In this example the sum rulling sum will not take into account any values on or before a row that breaches (or is equal to) the threshold of 3.
推荐答案
以下方法无论如何都不是内存有效的,但它应该比循环更快.它假定时间是连续的,以便委托给 numpy 方法,否则您可以在调用之前包含缺少的时间.
The following approach is not memory efficient by any means, but it should be faster than looping.

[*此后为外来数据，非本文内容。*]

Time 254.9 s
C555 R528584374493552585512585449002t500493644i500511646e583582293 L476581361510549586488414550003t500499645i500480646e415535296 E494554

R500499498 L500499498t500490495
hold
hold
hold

It assumes time is continuous in order to delegate to numpy methods, otherwise you can include the missing times before calling.
def rolling_window(a, window):
b = np.concatenate((np.zeros(window-1), a)) # only for 1d
return np.array([b[..., i:i+window] for i in range(a.size)])
def dynamic_window(w: np.array, reset):
regions = np.hstack([
np.zeros((w.shape[0], 1)),
np.cumsum(w, axis=-1)[:, :-1]
]) // reset
return w * (regions == regions[:, -1][:, np.newaxis])
将其用作
# sample df
# please always provide a callable line of code
# you could get it with `df.head(10).to_dict('split')`
df = pd.DataFrame({
'myDate': pd.date_range('2020-04-01 10:00', periods=10, freq='T'),
'V': [0, 1, 2, 1, 0, 4, 1, 1, 0, 3]
})
# include all time increments
df = pd.concat([
df,
pd.DataFrame(pd.date_range(df['myDate'].min(),
df['myDate'].max(), freq='T'), columns=['myDate'])
]).drop_duplicates(subset=['myDate']).fillna(0).sort_values('myDate')
df['4min_sum'] = df.rolling('4min', on='myDate')['V'].sum()
# use the functions
df['desired_column'] = dynamic_window(
rolling_window(df['V'].to_numpy(), 4),
3).sum(axis=-1)
输出
myDate V 4min_sum desired_column
0 2020-04-01 10:00:00 0.0 0.0 0.0
1 2020-04-01 10:01:00 1.0 1.0 1.0
2 2020-04-01 10:02:00 2.0 3.0 3.0
3 2020-04-01 10:03:00 1.0 4.0 1.0
4 2020-04-01 10:04:00 0.0 4.0 1.0
5 2020-04-01 10:05:00 4.0 7.0 4.0
6 2020-04-01 10:06:00 1.0 6.0 1.0
7 2020-04-01 10:07:00 1.0 6.0 2.0
8 2020-04-01 10:08:00 0.0 6.0 0.0
9 2020-04-01 10:09:00 3.0 5.0 5.0
注意它在 10:05 如何输出 4 而不是您在预期输出中的 5.根据你的逻辑,它应该是 4;该窗口包含 [2, 1, 0, 4]
并且,由于前两个数字总和为 3,因此窗口应重置并返回 0 + 4.
Notice how at 10:05 it outputs 4 instead of the 5 you have in your expected output. According to your logic it should be 4; that window contains [2, 1, 0, 4]
and, since the two first numbers sum 3, the window should reset and return 0 + 4.
这篇关于创建一个滚动总和列,一旦达到阈值就会重置的文章就介绍到这了,希望我们推荐的答案对大家有所帮助,也希望大家多多支持!